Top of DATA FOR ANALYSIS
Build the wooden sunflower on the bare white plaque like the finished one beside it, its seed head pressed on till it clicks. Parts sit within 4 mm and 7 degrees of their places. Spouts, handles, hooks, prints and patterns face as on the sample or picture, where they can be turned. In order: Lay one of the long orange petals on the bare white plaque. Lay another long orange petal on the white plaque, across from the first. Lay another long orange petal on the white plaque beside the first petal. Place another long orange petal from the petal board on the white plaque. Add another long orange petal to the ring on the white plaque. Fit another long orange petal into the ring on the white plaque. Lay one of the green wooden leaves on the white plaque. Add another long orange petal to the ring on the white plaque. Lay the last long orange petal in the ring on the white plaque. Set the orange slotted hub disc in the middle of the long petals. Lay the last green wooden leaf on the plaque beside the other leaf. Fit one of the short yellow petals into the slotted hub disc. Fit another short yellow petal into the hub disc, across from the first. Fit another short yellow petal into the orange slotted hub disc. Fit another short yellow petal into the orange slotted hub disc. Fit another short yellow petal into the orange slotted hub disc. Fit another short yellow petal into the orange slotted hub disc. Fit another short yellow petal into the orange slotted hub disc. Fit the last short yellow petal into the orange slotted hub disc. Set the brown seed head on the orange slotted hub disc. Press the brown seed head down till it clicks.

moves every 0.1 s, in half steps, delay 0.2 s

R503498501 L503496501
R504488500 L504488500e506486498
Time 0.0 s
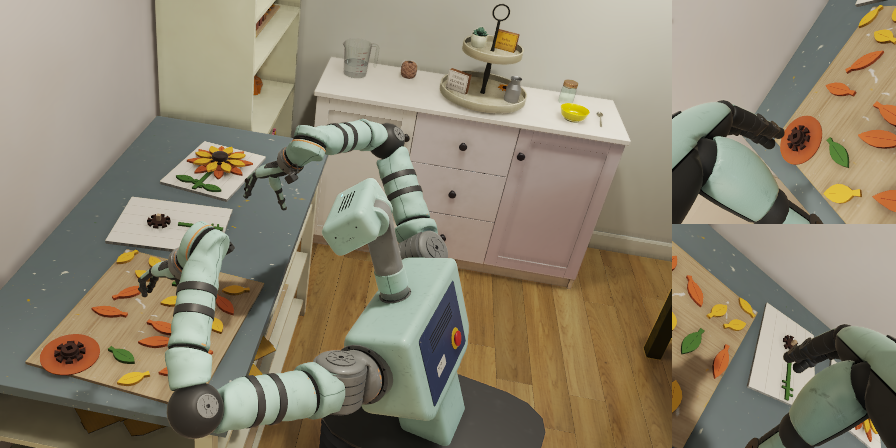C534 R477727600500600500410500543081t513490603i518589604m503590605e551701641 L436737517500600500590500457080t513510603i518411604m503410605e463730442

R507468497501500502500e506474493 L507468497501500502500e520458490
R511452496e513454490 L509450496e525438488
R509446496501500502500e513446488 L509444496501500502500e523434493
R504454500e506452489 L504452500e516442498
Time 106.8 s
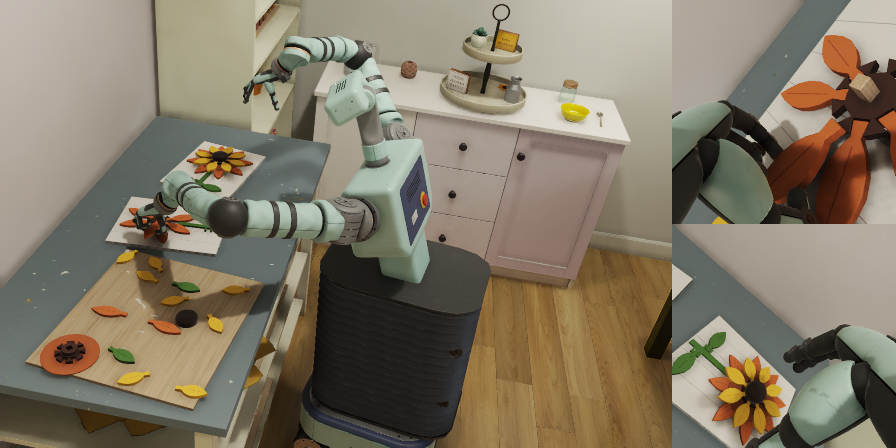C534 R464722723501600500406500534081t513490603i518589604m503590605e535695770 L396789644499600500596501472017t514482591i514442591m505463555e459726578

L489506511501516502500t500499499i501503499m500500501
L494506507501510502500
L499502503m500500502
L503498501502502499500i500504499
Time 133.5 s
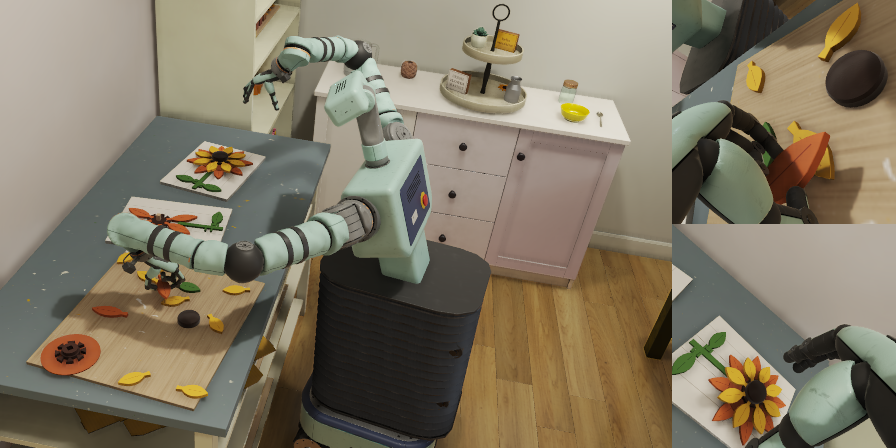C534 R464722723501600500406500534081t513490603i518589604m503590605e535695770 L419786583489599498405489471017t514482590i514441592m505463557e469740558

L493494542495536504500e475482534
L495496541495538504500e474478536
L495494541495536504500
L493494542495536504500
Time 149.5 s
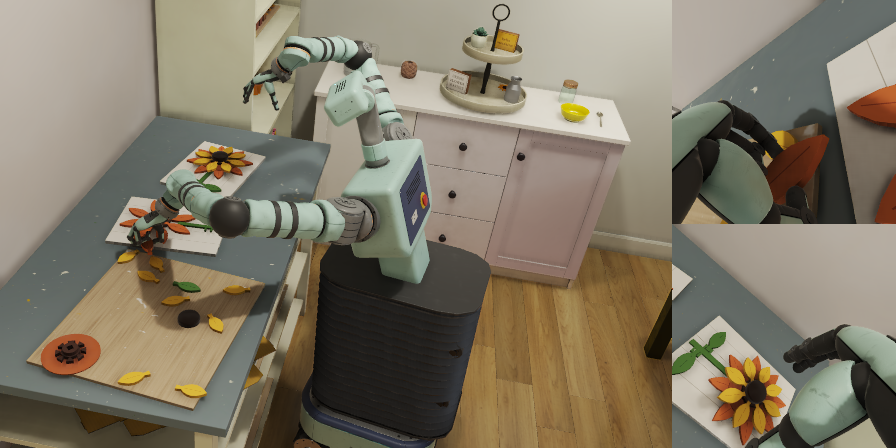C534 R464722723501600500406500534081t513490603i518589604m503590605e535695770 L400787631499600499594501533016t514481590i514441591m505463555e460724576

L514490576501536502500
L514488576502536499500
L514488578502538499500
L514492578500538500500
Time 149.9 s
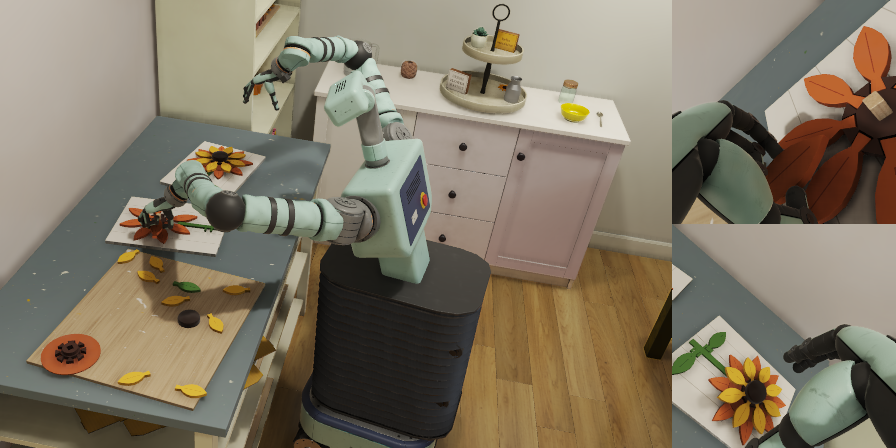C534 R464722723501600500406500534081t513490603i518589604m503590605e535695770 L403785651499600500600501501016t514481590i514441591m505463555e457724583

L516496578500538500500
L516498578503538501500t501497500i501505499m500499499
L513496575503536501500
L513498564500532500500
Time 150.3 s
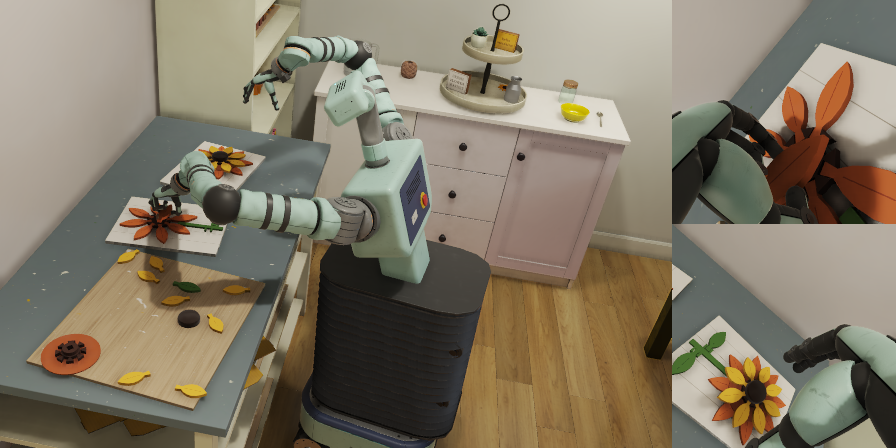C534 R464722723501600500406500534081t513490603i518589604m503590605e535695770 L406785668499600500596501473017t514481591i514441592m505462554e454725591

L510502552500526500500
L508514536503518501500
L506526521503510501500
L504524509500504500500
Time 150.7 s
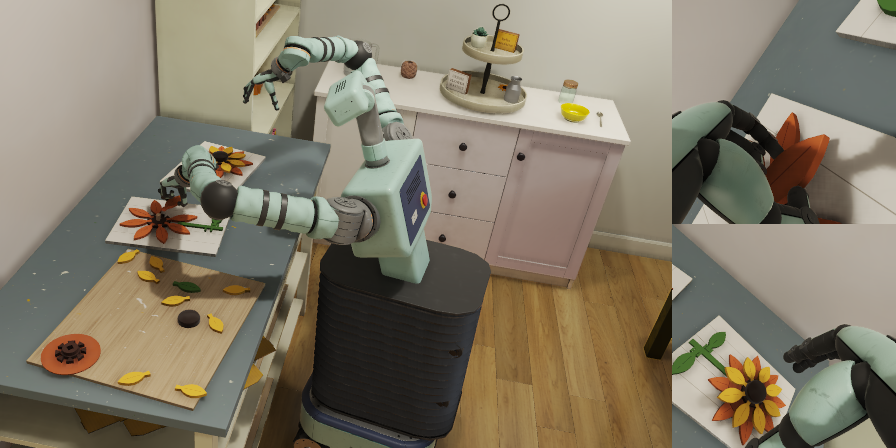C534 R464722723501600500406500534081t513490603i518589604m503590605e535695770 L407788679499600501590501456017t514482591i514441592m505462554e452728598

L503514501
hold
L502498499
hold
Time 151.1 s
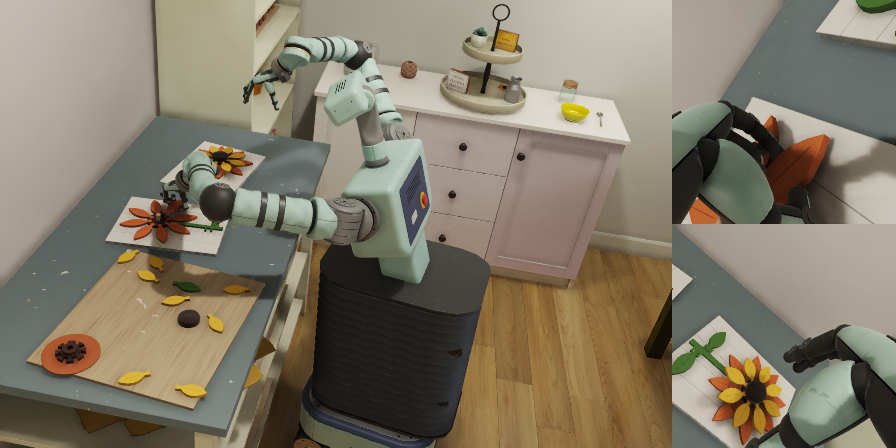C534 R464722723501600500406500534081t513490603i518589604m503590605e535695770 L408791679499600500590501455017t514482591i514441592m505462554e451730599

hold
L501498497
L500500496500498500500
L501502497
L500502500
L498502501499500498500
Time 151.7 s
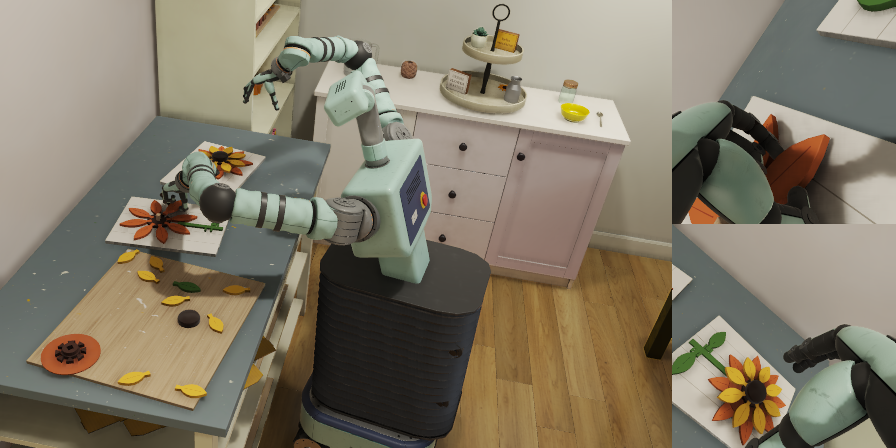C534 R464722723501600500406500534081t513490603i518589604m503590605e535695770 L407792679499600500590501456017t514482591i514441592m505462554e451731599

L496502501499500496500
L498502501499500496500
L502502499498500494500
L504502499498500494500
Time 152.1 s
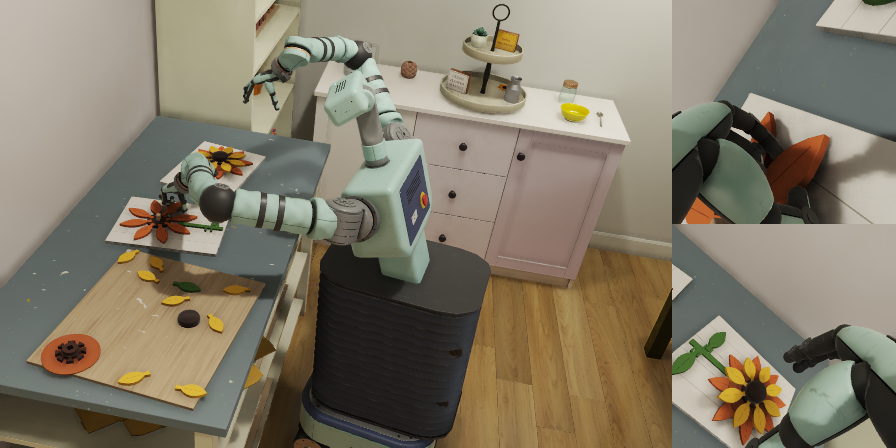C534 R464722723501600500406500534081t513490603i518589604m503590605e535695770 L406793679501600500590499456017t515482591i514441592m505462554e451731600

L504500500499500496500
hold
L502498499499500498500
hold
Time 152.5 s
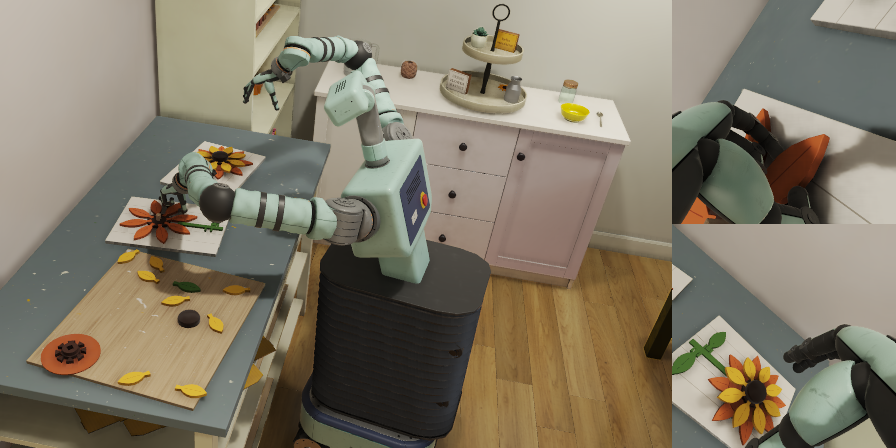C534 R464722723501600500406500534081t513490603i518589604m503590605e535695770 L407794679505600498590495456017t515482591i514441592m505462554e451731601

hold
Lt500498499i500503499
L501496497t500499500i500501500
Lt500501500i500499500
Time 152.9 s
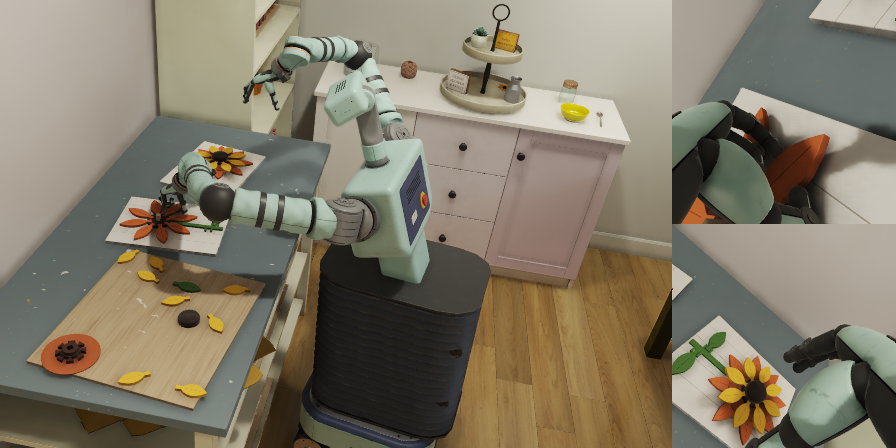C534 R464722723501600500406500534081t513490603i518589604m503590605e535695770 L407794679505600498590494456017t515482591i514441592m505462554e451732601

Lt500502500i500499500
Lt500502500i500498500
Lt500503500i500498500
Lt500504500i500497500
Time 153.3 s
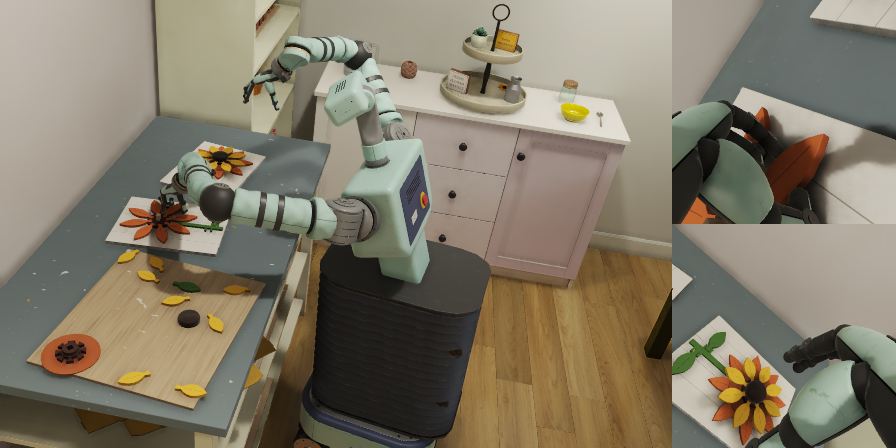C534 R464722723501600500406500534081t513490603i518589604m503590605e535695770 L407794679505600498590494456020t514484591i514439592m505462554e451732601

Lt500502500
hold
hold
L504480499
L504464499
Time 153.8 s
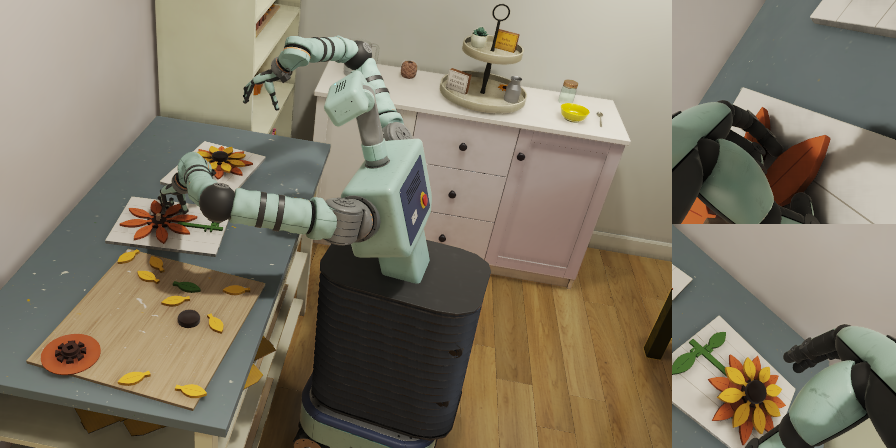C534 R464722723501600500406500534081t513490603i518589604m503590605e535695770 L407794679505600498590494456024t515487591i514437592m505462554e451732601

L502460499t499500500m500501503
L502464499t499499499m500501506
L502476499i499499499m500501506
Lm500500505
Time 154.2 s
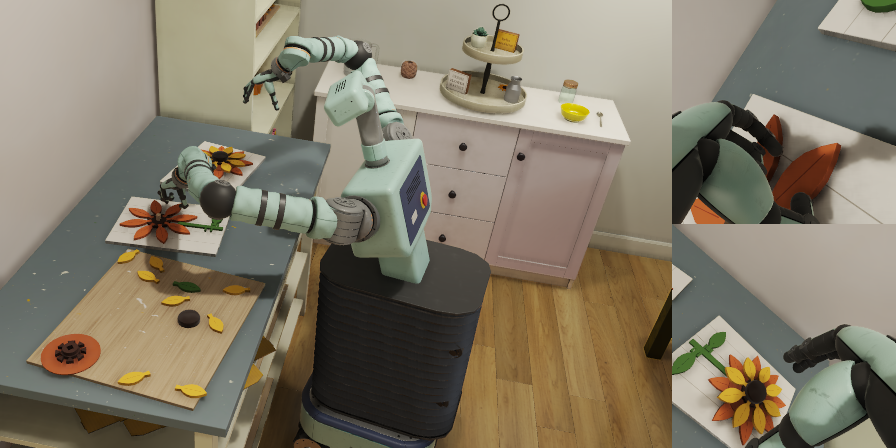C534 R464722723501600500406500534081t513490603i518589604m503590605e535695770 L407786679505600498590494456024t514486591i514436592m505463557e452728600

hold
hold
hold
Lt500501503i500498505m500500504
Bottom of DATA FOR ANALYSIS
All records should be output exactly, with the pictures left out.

Build the wooden sunflower on the bare white plaque like the finished one beside it, its seed head pressed on till it clicks. Parts sit within 4 mm and 7 degrees of their places. Spouts, handles, hooks, prints and patterns face as on the sample or picture, where they can be turned. In order: Lay one of the long orange petals on the bare white plaque. Lay another long orange petal on the white plaque, across from the first. Lay another long orange petal on the white plaque beside the first petal. Place another long orange petal from the petal board on the white plaque. Add another long orange petal to the ring on the white plaque. Fit another long orange petal into the ring on the white plaque. Lay one of the green wooden leaves on the white plaque. Add another long orange petal to the ring on the white plaque. Lay the last long orange petal in the ring on the white plaque. Set the orange slotted hub disc in the middle of the long petals. Lay the last green wooden leaf on the plaque beside the other leaf. Fit one of the short yellow petals into the slotted hub disc. Fit another short yellow petal into the hub disc, across from the first. Fit another short yellow petal into the orange slotted hub disc. Fit another short yellow petal into the orange slotted hub disc. Fit another short yellow petal into the orange slotted hub disc. Fit another short yellow petal into the orange slotted hub disc. Fit another short yellow petal into the orange slotted hub disc. Fit the last short yellow petal into the orange slotted hub disc. Set the brown seed head on the orange slotted hub disc. Press the brown seed head down till it clicks.

moves every 0.1 s, in half steps, delay 0.2 s

R503498501 L503496501
R504488500 L504488500e506486498
Time 0.0 s
C534 R477727600500600500410500543081t513490603i518589604m503590605e551701641 L436737517500600500590500457080t513510603i518411604m503410605e463730442

R507468497501500502500e506474493 L507468497501500502500e520458490
R511452496e513454490 L509450496e525438488
R509446496501500502500e513446488 L509444496501500502500e523434493
R504454500e506452489 L504452500e516442498
Time 106.8 s
C534 R464722723501600500406500534081t513490603i518589604m503590605e535695770 L396789644499600500596501472017t514482591i514442591m505463555e459726578

L489506511501516502500t500499499i501503499m500500501
L494506507501510502500
L499502503m500500502
L503498501502502499500i500504499
Time 133.5 s
C534 R464722723501600500406500534081t513490603i518589604m503590605e535695770 L419786583489599498405489471017t514482590i514441592m505463557e469740558

L493494542495536504500e475482534
L495496541495538504500e474478536
L495494541495536504500
L493494542495536504500
Time 149.5 s
C534 R464722723501600500406500534081t513490603i518589604m503590605e535695770 L400787631499600499594501533016t514481590i514441591m505463555e460724576

L514490576501536502500
L514488576502536499500
L514488578502538499500
L514492578500538500500
Time 149.9 s
C534 R464722723501600500406500534081t513490603i518589604m503590605e535695770 L403785651499600500600501501016t514481590i514441591m505463555e457724583

L516496578500538500500
L516498578503538501500t501497500i501505499m500499499
L513496575503536501500
L513498564500532500500
Time 150.3 s
C534 R464722723501600500406500534081t513490603i518589604m503590605e535695770 L406785668499600500596501473017t514481591i514441592m505462554e454725591

L510502552500526500500
L508514536503518501500
L506526521503510501500
L504524509500504500500
Time 150.7 s
C534 R464722723501600500406500534081t513490603i518589604m503590605e535695770 L407788679499600501590501456017t514482591i514441592m505462554e452728598

L503514501
hold
L502498499
hold
Time 151.1 s
C534 R464722723501600500406500534081t513490603i518589604m503590605e535695770 L408791679499600500590501455017t514482591i514441592m505462554e451730599

hold
L501498497
L500500496500498500500
L501502497
L500502500
L498502501499500498500
Time 151.7 s
C534 R464722723501600500406500534081t513490603i518589604m503590605e535695770 L407792679499600500590501456017t514482591i514441592m505462554e451731599

L496502501499500496500
L498502501499500496500
L502502499498500494500
L504502499498500494500
Time 152.1 s
C534 R464722723501600500406500534081t513490603i518589604m503590605e535695770 L406793679501600500590499456017t515482591i514441592m505462554e451731600

L504500500499500496500
hold
L502498499499500498500
hold
Time 152.5 s
C534 R464722723501600500406500534081t513490603i518589604m503590605e535695770 L407794679505600498590495456017t515482591i514441592m505462554e451731601

hold
Lt500498499i500503499
L501496497t500499500i500501500
Lt500501500i500499500
Time 152.9 s
C534 R464722723501600500406500534081t513490603i518589604m503590605e535695770 L407794679505600498590494456017t515482591i514441592m505462554e451732601

Lt500502500i500499500
Lt500502500i500498500
Lt500503500i500498500
Lt500504500i500497500
Time 153.3 s
C534 R464722723501600500406500534081t513490603i518589604m503590605e535695770 L407794679505600498590494456020t514484591i514439592m505462554e451732601

Lt500502500
hold
hold
L504480499
L504464499
Time 153.8 s
C534 R464722723501600500406500534081t513490603i518589604m503590605e535695770 L407794679505600498590494456024t515487591i514437592m505462554e451732601

L502460499t499500500m500501503
L502464499t499499499m500501506
L502476499i499499499m500501506
Lm500500505
Time 154.2 s
C534 R464722723501600500406500534081t513490603i518589604m503590605e535695770 L407786679505600498590494456024t514486591i514436592m505463557e452728600

hold
hold
hold
Lt500501503i500498505m500500504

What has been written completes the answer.